I have spent the week in dialogue with a most unusual woman. In hands which should cradle a child, she holds a crown of thorns. Her fingers are seared as brutally as her son or daughter’s flesh was torn. She is the Mother of the Disappeared. While this icon might seem an odd choice for the celebration of Mother’s Day, it is appropriate for reasons larger than Hallmark cards and florists’ bouquets.

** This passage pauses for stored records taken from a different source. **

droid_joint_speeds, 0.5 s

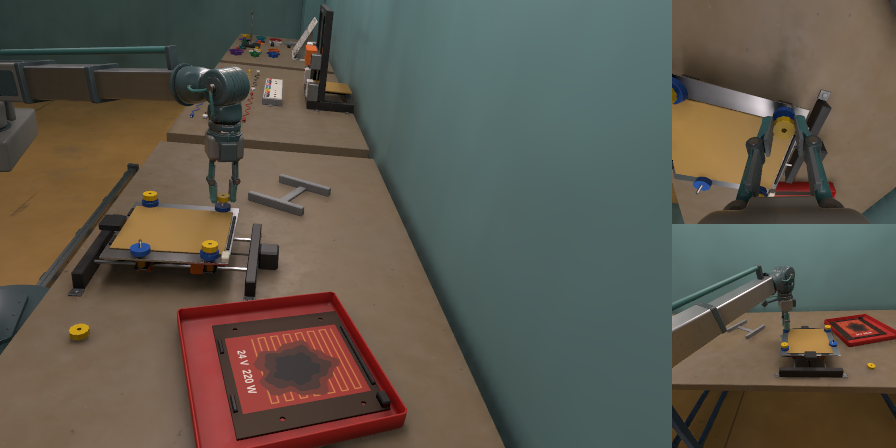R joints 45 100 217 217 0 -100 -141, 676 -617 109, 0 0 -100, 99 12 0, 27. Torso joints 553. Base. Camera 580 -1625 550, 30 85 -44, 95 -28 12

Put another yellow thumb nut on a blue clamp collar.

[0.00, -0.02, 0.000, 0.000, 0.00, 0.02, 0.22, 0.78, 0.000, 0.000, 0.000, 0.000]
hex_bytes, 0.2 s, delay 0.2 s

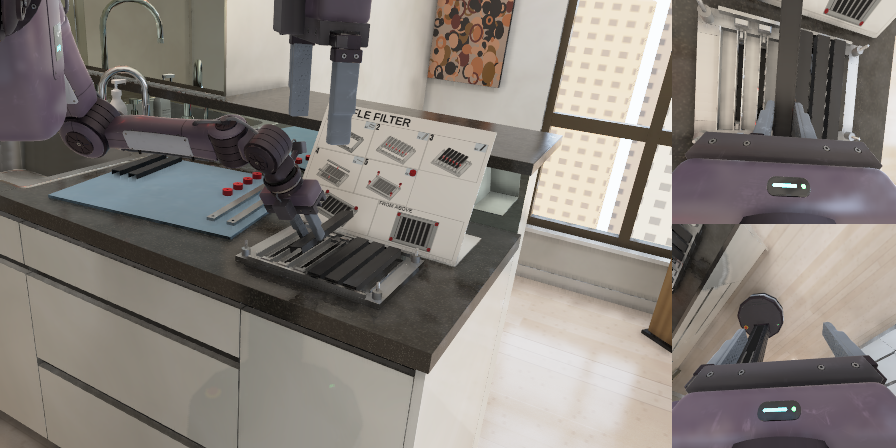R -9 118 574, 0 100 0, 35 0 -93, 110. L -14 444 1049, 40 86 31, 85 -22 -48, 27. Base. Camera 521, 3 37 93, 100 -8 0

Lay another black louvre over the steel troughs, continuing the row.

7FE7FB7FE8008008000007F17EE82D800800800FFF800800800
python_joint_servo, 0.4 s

Her halo reminds us that the parents of the martyred die inwardly like Mary and are holy like Mary. Violating all the rules for classic iconography, a handprint smears the lower left corner of her portrait. It is as out of place as a jelly blob on a book, a stain on the new carpet or the grubby marks that children leave on walls. Lest we become too heady about holiness, it reminds us of reality. Meeting this icon, I protested, “I don’t want to live with you all week! Your stare condemns my safety and luxury. Why don’t you go away and let me enjoy the apple blossoms, my daughter’s pastel dresses, the joys of spring?”

My instinct to flee seemed supported by a line from the Gospel: “I came that they might have life in abundance.” If Christ’s gift of life has been so cruelly grabbed from these mothers and their children, what does it mean to me? She replies, “I participate in Christ’s trouncing of the death-dealing forces that stalk all children. Just as the martyrs of El Salvador played their part in bringing an end to the civil war, so I stand implacable as conscience. Persistently, I call oppressors to accountability. Furthermore, I challenge you to nurture the life you have been given, for it is fragile and precious.”

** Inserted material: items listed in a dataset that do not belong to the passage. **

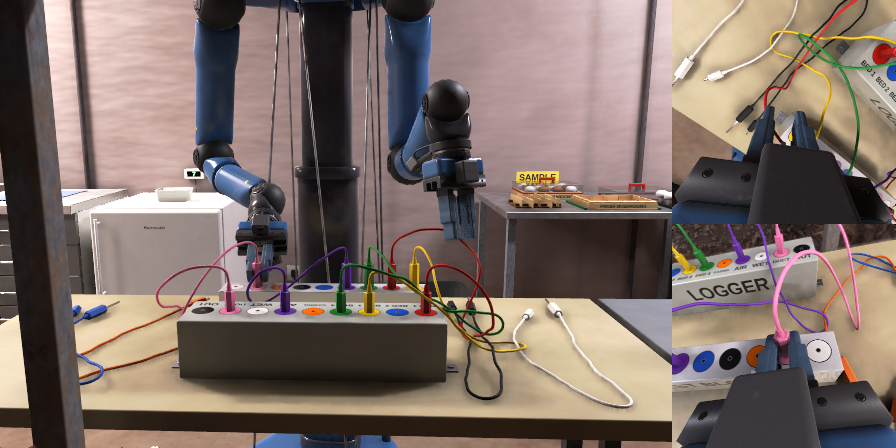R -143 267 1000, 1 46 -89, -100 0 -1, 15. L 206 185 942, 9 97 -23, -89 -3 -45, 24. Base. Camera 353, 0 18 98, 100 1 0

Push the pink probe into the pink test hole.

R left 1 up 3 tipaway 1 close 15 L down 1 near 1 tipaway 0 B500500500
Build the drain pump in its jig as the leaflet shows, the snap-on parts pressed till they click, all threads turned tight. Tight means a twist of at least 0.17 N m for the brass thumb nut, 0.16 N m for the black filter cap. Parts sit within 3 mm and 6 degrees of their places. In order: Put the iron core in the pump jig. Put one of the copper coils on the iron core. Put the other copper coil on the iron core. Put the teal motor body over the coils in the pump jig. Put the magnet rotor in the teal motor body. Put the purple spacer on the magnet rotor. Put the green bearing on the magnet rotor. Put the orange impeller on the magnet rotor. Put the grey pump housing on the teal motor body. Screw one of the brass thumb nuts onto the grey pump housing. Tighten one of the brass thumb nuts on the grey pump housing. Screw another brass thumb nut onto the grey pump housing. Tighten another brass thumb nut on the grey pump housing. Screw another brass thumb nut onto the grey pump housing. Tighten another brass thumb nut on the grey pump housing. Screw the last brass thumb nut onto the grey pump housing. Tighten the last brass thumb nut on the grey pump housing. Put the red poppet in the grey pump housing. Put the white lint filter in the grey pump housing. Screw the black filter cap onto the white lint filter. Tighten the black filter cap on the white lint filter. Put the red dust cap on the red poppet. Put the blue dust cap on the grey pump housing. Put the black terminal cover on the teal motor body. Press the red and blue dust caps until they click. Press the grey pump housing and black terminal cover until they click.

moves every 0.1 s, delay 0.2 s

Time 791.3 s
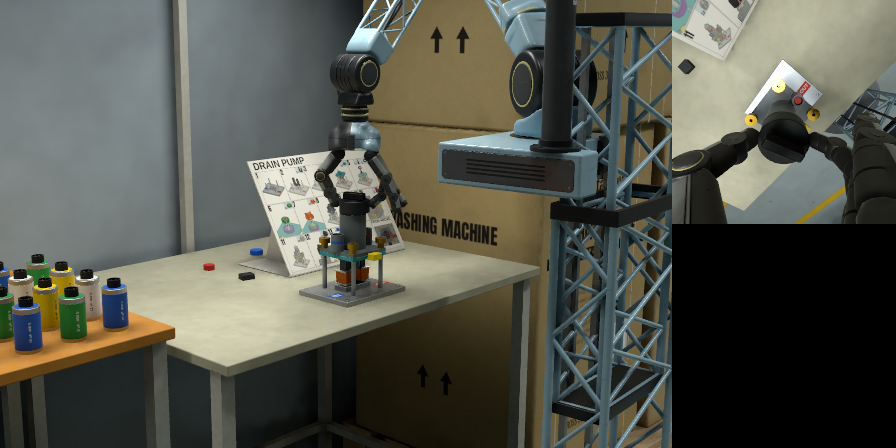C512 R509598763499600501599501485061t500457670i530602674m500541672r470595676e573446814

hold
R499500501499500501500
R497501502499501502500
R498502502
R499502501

Her eyes upon me quiet my annoyance with my children, my frustration with their little failures. She reminds me that although I may not understand her particular ordeal, I may confront other problems.

Can I bring them to her serenity, her conviction that God is with us both in loving support? “You still have your children,” she reminds me. “Cherish them. Why do you get irritated when they invade your quiet times? I would give anything for such a little invasion. But my arms are empty. My home is silent.”

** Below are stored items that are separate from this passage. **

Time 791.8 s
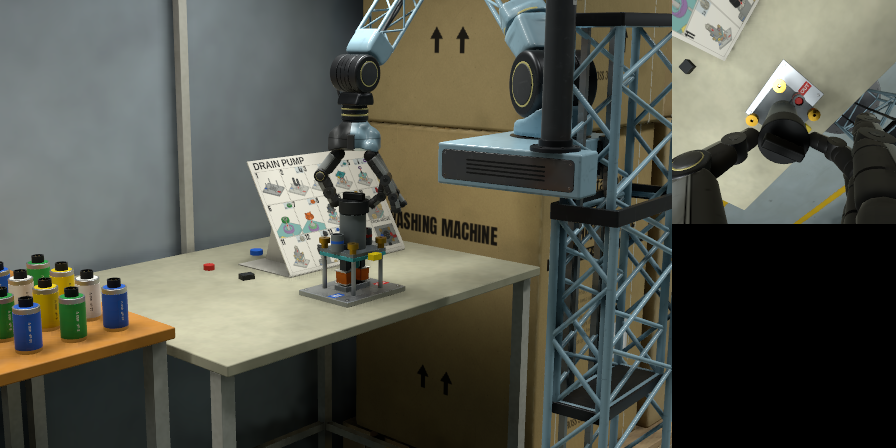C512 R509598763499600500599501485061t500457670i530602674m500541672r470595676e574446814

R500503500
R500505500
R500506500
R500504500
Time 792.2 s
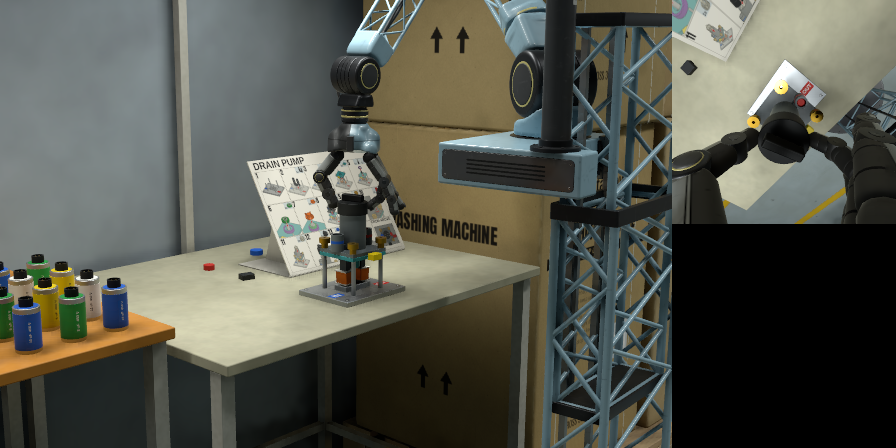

Eventually, for me as for her, all the children disappear. They grow up, leave for college, find their own paths. As one mom lamented, sweeping up debris, “First they break your things. Then they break your heart.” Sometimes the mothers disappear. My 10-year-old daughter tells me about the little boy in her class who made a Mother’s Day card along with the other children, but he didn’t know where to send it. Mom left; he lives with his dad.

In such heartbreaking separations, we see into the mystery of God. God says of the beloved people Israel: “How can I give you up? My heart recoils within me; my compassion grows warm and tender” (Hosea 11:8). Jesus, torn from his mother on the way to Calvary, can understand our worst nightmare, and relate to the suffering we most dread. However difficult our experience with our children may be, God participates intimately in the relationship.

And that is good news for Mother’s Day.